We want to constrain the space of possible functions for G and u.

Once we have the relevance scores u(i, j), the output y_i should not depend on the order in which the pairs (x_j, u(i, j)) are provided. In other words, if we reorder the elements indexed by j, the result should remain the same. This requires G to be “permutation-invariant” over the set {(x_j, u(i, j))}_j.

The Deep Sets theorem (Zaheer et al., 2017) tells us that any such function can be written as:

\(G(\{x_j, u(i, j)\}_j) = ρ\left(\sum_j φ(x_j, u(i, j))\right)\)

Here ρ and φ are arbitrary differentiable functions. We fix the index i, since the invariance only applies over j. Differentiability ensures that the overall model can be trained with gradient-based methods.

At this point, ρ and φ are still completely general, and we also need to define u. We will impose further assumptions to narrow down their form.

Assumption 1: ρ is the identity function

ρ could output many different types of objects. For example:

It could output a scalar, but that would discard most of the information from the embeddings.
It could output an O(N)-dimensional vector, with one component per input element, but that would make the output scale with sequence length and defeat the purpose of summarizing information.
It could output a vector in some intermediate dimension, or even map into a different space/manifold entirely.

All of these are technically possible. In practice, Transformers set ρ to be the identity function, so:

\(G(X) = \sum_j φ(x_j, u(i, j))\)

This simplifies the structure of G and lets us focus on constraining φ and u.

Assumption 2: Relevance-contribution proportionality

Even with ρ set to the identity, φ could be any function of the embedding x_j and the relevance score u(i, j). To simplify the form, we assume that if a token’s relevance is scaled by a constant k, its contribution scales by the same factor:

\(φ(x_j, k * u(i, j)) = k * φ(x_j, u(i, j))\)

This is not the only possible relationship. For example, we could have chosen a quadratic or some other monotonic transformation in u(i, j). The key requirement is simply that φ should separate into:

A scalar measuring how important x_j is
A vector capturing what x_j contributes

Under the linear version of this assumption, we get:

\(φ(x_j, u(i, j)) = u(i, j) * φ(x_j, 1)\)

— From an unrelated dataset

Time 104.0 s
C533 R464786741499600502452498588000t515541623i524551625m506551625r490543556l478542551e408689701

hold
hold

Define v(x_j) = φ(x_j, 1), yielding:

\(φ(x_j, u(i, j)) = u(i, j) * v(x_j)\)

This makes φ explicitly separable, where u(i, j) purely controls magnitude (relevance), and v(x_j) determines the content being contributed.

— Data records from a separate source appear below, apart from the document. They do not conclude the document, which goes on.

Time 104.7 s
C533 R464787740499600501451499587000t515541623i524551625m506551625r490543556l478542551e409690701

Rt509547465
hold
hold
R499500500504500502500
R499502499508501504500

Assumption 3: Linear change of coordinates

At this point, v(x_j) could be any function of x_j. To simplify the model and keep it efficient to compute, we assume v is a linear transformation of x_j:

\(v(x_j) = W_V x_j\)

Substituting this into the previous expression gives:

\(G(X) = \sum_j {u(i, j) * W_V x_j}\)

This means each token contributes a linearly transformed version of its embedding, weighted by its relevance score u(i, j).

Observation: Constrain u for efficient parallel computation

We want u(i, j) to be computable efficiently on hardware like GPUs. Here, “efficient” refers to low sequential depth in the computational graph, not necessarily a low number of arithmetic operations. GPUs can execute many multiplications in parallel, but long chains of dependent operations create bottlenecks. For example, a recurrent computation with O(N) sequential steps is slow for long sequences, but a matrix multiply has O(1) sequential depth and is highly parallelizable.

If we allowed a fully general relevance function such as:

\(u(i, j | X) = g_\theta(x_i, x_j, \text{context}(X))\)

where context(X) examines all tokens at once, we would need to evaluate this network O(N²) times for a single layer, which is too slow.

Alternatively, we could define a single model:

\(g_θ: X → ℝ^{n \times n}\)

that outputs all pairwise relevance values directly. But that would require storing and training parameters of size O(N²), which locks the model to a fixed input length and scales poorly.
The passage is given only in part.